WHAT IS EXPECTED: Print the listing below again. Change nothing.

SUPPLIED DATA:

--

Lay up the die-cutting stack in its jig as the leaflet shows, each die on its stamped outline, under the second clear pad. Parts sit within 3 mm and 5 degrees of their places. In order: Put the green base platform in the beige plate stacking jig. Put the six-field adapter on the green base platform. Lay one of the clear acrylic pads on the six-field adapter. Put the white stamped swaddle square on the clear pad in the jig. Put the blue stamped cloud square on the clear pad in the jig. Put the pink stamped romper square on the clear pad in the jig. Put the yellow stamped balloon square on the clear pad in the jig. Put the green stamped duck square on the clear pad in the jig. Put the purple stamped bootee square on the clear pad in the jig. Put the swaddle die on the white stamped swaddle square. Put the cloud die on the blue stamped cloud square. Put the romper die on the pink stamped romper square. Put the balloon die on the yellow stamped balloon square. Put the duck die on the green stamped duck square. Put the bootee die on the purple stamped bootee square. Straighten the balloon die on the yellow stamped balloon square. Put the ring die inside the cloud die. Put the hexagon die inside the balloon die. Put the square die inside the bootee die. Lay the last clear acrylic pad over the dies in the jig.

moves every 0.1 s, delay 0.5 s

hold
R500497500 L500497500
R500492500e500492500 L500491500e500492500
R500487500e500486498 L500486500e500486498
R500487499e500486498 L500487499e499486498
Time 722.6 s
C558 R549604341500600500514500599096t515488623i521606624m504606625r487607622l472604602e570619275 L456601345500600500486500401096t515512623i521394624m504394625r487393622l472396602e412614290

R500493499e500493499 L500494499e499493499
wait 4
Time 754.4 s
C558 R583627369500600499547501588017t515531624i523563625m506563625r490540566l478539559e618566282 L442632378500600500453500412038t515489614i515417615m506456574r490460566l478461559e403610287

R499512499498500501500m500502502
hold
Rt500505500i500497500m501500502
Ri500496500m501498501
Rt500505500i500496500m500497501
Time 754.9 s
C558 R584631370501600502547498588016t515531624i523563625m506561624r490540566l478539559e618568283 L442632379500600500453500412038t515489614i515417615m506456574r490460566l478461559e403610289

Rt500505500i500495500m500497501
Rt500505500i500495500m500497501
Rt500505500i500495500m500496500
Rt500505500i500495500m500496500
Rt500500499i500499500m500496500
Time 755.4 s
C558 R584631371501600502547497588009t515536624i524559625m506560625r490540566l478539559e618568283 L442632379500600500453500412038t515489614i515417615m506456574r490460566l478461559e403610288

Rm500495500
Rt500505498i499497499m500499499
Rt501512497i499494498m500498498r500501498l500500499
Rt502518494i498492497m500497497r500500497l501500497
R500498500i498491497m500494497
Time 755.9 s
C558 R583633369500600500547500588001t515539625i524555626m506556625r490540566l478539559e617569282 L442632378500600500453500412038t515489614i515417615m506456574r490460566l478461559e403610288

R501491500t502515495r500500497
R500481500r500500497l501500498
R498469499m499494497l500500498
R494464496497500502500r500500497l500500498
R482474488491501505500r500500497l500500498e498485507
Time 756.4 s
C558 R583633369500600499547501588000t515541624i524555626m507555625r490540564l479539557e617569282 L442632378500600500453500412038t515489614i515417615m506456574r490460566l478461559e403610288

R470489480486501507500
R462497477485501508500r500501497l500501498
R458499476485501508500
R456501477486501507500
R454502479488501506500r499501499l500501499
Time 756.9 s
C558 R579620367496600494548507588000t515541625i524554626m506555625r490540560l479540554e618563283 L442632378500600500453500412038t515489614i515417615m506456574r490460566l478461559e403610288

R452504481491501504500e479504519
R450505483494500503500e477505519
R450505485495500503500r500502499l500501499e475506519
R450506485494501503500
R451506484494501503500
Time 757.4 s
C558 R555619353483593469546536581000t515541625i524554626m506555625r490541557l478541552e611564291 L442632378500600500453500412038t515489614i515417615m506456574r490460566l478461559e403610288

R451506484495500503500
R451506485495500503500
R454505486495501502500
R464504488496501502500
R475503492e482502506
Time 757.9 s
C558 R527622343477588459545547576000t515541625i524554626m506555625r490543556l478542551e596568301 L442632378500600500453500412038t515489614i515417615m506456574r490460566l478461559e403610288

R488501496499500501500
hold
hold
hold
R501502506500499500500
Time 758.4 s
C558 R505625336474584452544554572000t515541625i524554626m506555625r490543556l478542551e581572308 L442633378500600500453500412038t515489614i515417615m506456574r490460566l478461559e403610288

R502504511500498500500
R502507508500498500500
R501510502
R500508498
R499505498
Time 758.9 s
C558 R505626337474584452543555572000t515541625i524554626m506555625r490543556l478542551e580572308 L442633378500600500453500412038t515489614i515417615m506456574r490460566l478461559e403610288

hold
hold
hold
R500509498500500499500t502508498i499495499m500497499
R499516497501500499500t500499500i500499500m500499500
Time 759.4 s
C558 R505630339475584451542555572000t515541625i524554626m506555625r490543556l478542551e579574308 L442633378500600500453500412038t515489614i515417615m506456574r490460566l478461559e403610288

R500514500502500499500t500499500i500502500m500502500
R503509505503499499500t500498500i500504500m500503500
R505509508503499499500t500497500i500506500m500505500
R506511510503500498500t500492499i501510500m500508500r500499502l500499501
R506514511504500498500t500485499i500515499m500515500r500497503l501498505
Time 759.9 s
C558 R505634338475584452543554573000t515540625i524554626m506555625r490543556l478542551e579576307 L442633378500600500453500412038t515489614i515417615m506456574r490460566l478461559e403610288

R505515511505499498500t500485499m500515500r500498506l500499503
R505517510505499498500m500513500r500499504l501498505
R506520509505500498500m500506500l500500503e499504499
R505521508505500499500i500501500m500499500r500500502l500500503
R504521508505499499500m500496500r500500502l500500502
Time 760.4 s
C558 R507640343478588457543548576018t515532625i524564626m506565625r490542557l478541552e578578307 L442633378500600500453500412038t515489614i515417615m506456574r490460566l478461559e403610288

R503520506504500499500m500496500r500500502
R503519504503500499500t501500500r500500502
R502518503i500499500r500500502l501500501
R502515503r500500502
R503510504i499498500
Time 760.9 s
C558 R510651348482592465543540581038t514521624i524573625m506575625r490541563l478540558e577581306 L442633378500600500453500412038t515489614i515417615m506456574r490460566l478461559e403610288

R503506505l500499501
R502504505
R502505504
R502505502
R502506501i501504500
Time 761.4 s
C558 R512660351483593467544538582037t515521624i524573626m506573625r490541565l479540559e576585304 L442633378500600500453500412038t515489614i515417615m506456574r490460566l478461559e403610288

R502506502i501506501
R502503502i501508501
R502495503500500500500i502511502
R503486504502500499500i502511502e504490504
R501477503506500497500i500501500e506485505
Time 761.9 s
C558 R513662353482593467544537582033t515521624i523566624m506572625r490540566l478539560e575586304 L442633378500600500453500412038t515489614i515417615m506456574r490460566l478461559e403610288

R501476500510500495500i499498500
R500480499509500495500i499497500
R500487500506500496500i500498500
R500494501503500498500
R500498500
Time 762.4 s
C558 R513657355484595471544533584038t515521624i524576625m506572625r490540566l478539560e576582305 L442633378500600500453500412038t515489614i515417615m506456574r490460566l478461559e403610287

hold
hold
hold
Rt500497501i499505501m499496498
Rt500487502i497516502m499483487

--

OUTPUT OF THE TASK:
Lay up the die-cutting stack in its jig as the leaflet shows, each die on its stamped outline, under the second clear pad. Parts sit within 3 mm and 5 degrees of their places. In order: Put the green base platform in the beige plate stacking jig. Put the six-field adapter on the green base platform. Lay one of the clear acrylic pads on the six-field adapter. Put the white stamped swaddle square on the clear pad in the jig. Put the blue stamped cloud square on the clear pad in the jig. Put the pink stamped romper square on the clear pad in the jig. Put the yellow stamped balloon square on the clear pad in the jig. Put the green stamped duck square on the clear pad in the jig. Put the purple stamped bootee square on the clear pad in the jig. Put the swaddle die on the white stamped swaddle square. Put the cloud die on the blue stamped cloud square. Put the romper die on the pink stamped romper square. Put the balloon die on the yellow stamped balloon square. Put the duck die on the green stamped duck square. Put the bootee die on the purple stamped bootee square. Straighten the balloon die on the yellow stamped balloon square. Put the ring die inside the cloud die. Put the hexagon die inside the balloon die. Put the square die inside the bootee die. Lay the last clear acrylic pad over the dies in the jig.

moves every 0.1 s, delay 0.5 s

hold
R500497500 L500497500
R500492500e500492500 L500491500e500492500
R500487500e500486498 L500486500e500486498
R500487499e500486498 L500487499e499486498
Time 722.6 s
C558 R549604341500600500514500599096t515488623i521606624m504606625r487607622l472604602e570619275 L456601345500600500486500401096t515512623i521394624m504394625r487393622l472396602e412614290

R500493499e500493499 L500494499e499493499
wait 4
Time 754.4 s
C558 R583627369500600499547501588017t515531624i523563625m506563625r490540566l478539559e618566282 L442632378500600500453500412038t515489614i515417615m506456574r490460566l478461559e403610287

R499512499498500501500m500502502
hold
Rt500505500i500497500m501500502
Ri500496500m501498501
Rt500505500i500496500m500497501
Time 754.9 s
C558 R584631370501600502547498588016t515531624i523563625m506561624r490540566l478539559e618568283 L442632379500600500453500412038t515489614i515417615m506456574r490460566l478461559e403610289

Rt500505500i500495500m500497501
Rt500505500i500495500m500497501
Rt500505500i500495500m500496500
Rt500505500i500495500m500496500
Rt500500499i500499500m500496500
Time 755.4 s
C558 R584631371501600502547497588009t515536624i524559625m506560625r490540566l478539559e618568283 L442632379500600500453500412038t515489614i515417615m506456574r490460566l478461559e403610288

Rm500495500
Rt500505498i499497499m500499499
Rt501512497i499494498m500498498r500501498l500500499
Rt502518494i498492497m500497497r500500497l501500497
R500498500i498491497m500494497
Time 755.9 s
C558 R583633369500600500547500588001t515539625i524555626m506556625r490540566l478539559e617569282 L442632378500600500453500412038t515489614i515417615m506456574r490460566l478461559e403610288

R501491500t502515495r500500497
R500481500r500500497l501500498
R498469499m499494497l500500498
R494464496497500502500r500500497l500500498
R482474488491501505500r500500497l500500498e498485507
Time 756.4 s
C558 R583633369500600499547501588000t515541624i524555626m507555625r490540564l479539557e617569282 L442632378500600500453500412038t515489614i515417615m506456574r490460566l478461559e403610288

R470489480486501507500
R462497477485501508500r500501497l500501498
R458499476485501508500
R456501477486501507500
R454502479488501506500r499501499l500501499
Time 756.9 s
C558 R579620367496600494548507588000t515541625i524554626m506555625r490540560l479540554e618563283 L442632378500600500453500412038t515489614i515417615m506456574r490460566l478461559e403610288

R452504481491501504500e479504519
R450505483494500503500e477505519
R450505485495500503500r500502499l500501499e475506519
R450506485494501503500
R451506484494501503500
Time 757.4 s
C558 R555619353483593469546536581000t515541625i524554626m506555625r490541557l478541552e611564291 L442632378500600500453500412038t515489614i515417615m506456574r490460566l478461559e403610288

R451506484495500503500
R451506485495500503500
R454505486495501502500
R464504488496501502500
R475503492e482502506
Time 757.9 s
C558 R527622343477588459545547576000t515541625i524554626m506555625r490543556l478542551e596568301 L442632378500600500453500412038t515489614i515417615m506456574r490460566l478461559e403610288

R488501496499500501500
hold
hold
hold
R501502506500499500500
Time 758.4 s
C558 R505625336474584452544554572000t515541625i524554626m506555625r490543556l478542551e581572308 L442633378500600500453500412038t515489614i515417615m506456574r490460566l478461559e403610288

R502504511500498500500
R502507508500498500500
R501510502
R500508498
R499505498
Time 758.9 s
C558 R505626337474584452543555572000t515541625i524554626m506555625r490543556l478542551e580572308 L442633378500600500453500412038t515489614i515417615m506456574r490460566l478461559e403610288

hold
hold
hold
R500509498500500499500t502508498i499495499m500497499
R499516497501500499500t500499500i500499500m500499500
Time 759.4 s
C558 R505630339475584451542555572000t515541625i524554626m506555625r490543556l478542551e579574308 L442633378500600500453500412038t515489614i515417615m506456574r490460566l478461559e403610288

R500514500502500499500t500499500i500502500m500502500
R503509505503499499500t500498500i500504500m500503500
R505509508503499499500t500497500i500506500m500505500
R506511510503500498500t500492499i501510500m500508500r500499502l500499501
R506514511504500498500t500485499i500515499m500515500r500497503l501498505
Time 759.9 s
C558 R505634338475584452543554573000t515540625i524554626m506555625r490543556l478542551e579576307 L442633378500600500453500412038t515489614i515417615m506456574r490460566l478461559e403610288

R505515511505499498500t500485499m500515500r500498506l500499503
R505517510505499498500m500513500r500499504l501498505
R506520509505500498500m500506500l500500503e499504499
R505521508505500499500i500501500m500499500r500500502l500500503
R504521508505499499500m500496500r500500502l500500502
Time 760.4 s
C558 R507640343478588457543548576018t515532625i524564626m506565625r490542557l478541552e578578307 L442633378500600500453500412038t515489614i515417615m506456574r490460566l478461559e403610288

R503520506504500499500m500496500r500500502
R503519504503500499500t501500500r500500502
R502518503i500499500r500500502l501500501
R502515503r500500502
R503510504i499498500
Time 760.9 s
C558 R510651348482592465543540581038t514521624i524573625m506575625r490541563l478540558e577581306 L442633378500600500453500412038t515489614i515417615m506456574r490460566l478461559e403610288

R503506505l500499501
R502504505
R502505504
R502505502
R502506501i501504500
Time 761.4 s
C558 R512660351483593467544538582037t515521624i524573626m506573625r490541565l479540559e576585304 L442633378500600500453500412038t515489614i515417615m506456574r490460566l478461559e403610288

R502506502i501506501
R502503502i501508501
R502495503500500500500i502511502
R503486504502500499500i502511502e504490504
R501477503506500497500i500501500e506485505
Time 761.9 s
C558 R513662353482593467544537582033t515521624i523566624m506572625r490540566l478539560e575586304 L442633378500600500453500412038t515489614i515417615m506456574r490460566l478461559e403610288

R501476500510500495500i499498500
R500480499509500495500i499497500
R500487500506500496500i500498500
R500494501503500498500
R500498500
Time 762.4 s
C558 R513657355484595471544533584038t515521624i524576625m506572625r490540566l478539560e576582305 L442633378500600500453500412038t515489614i515417615m506456574r490460566l478461559e403610287

hold
hold
hold
Rt500497501i499505501m499496498
Rt500487502i497516502m499483487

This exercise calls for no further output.